A new data reporting mandate that the US Department of Treasury’s Federal Insurance Office (FIO) is considering imposing on certain property/casualty insurers raises a variety of concerns for both insurers and their policyholders.
In response to a request for feedback On the proposed data call, Triple-I told FIO that the requested data would be duplicated, could lead to misleading conclusions and, by increasing operating costs for insurers, would ultimately lead to higher premium rates for policyholders. .
“Complying with this new mandate would require insurers to remove existing staff from work they are already doing or hire staff to do the new work, increasing their operating costs,” Triple-I wrote. “As the FIO is well aware, state-by-state regulation prevents insurers from ‘shifting’ their cash flows in response to changes in the way that more lightly regulated industries can. Higher costs inevitably drive increases in policyholder premium rates.”
from President Biden Executive Order on Weather-Related Financial Risk, issued in May 2021, emphasized the important role insurers can play in addressing these risks. The order authorizes the FIO to “assess weather-related issues or gaps in the supervision and regulation of insurers” and to assess “the potential for significant disruptions in private insurance coverage in regions of the country particularly vulnerable to the impacts of change climate”.
Triple-I argues that these objectives can be met using the information that insurers are already required to report, as well as other publicly available data. He also suggests that “assessing the potential” of outages might not be as productive an endeavor as working to prevent such outages by collaborating with the insurance industry to reduce their likelihood.
“There is no shortage of information to help FIO and policymakers address the conditions that contribute to climate risk and drive the behavioral changes needed in the short, medium and long term,” Triple-I wrote, reminding FIO that the Cat modeling companies prepare their industry exposure databases from public sources, not insurer data calls.

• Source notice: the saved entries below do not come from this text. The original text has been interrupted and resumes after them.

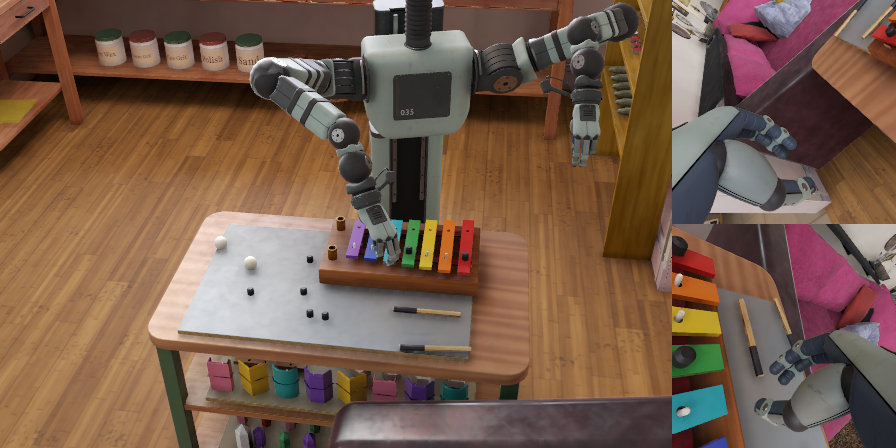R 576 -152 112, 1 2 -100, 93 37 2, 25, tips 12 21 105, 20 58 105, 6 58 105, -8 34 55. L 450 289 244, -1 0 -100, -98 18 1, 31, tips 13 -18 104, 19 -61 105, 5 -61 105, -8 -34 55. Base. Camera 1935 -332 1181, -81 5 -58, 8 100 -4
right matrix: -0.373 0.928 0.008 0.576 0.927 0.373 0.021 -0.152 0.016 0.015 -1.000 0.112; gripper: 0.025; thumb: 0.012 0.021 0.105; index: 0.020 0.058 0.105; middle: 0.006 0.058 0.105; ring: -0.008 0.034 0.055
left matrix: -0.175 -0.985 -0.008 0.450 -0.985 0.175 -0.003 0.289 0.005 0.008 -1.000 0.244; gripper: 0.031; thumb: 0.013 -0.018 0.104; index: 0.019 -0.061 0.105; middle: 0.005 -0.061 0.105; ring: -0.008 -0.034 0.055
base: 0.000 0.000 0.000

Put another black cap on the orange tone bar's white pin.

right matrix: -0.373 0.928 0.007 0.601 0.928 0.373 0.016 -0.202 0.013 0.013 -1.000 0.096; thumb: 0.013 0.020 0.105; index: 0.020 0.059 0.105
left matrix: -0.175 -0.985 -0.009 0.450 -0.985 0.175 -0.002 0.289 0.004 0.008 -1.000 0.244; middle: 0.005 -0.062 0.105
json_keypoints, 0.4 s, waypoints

Likewise, there is abundant public information on the needs of vulnerable populations and the risks to which they are subject. “What is needed is to build on existing efforts and take advantage of the voluminous data and analysis that already exists to identify problem areas that are well understood.”
Insurance availability and affordability are inextricably linked to damage and loss reduction. The best way to keep insurance available and affordable is to reduce the amounts insurers have to pay on claims.
“Less damage leads to reduced claims, which helps preserve policyholder surplus and allows insurers to limit premium rate increases over time,” Triple-I wrote.
The importance of collaboration with industry was a main theme of the Response from the National Association of Insurance Commissioners (NAIC) to FIO’s request for comments.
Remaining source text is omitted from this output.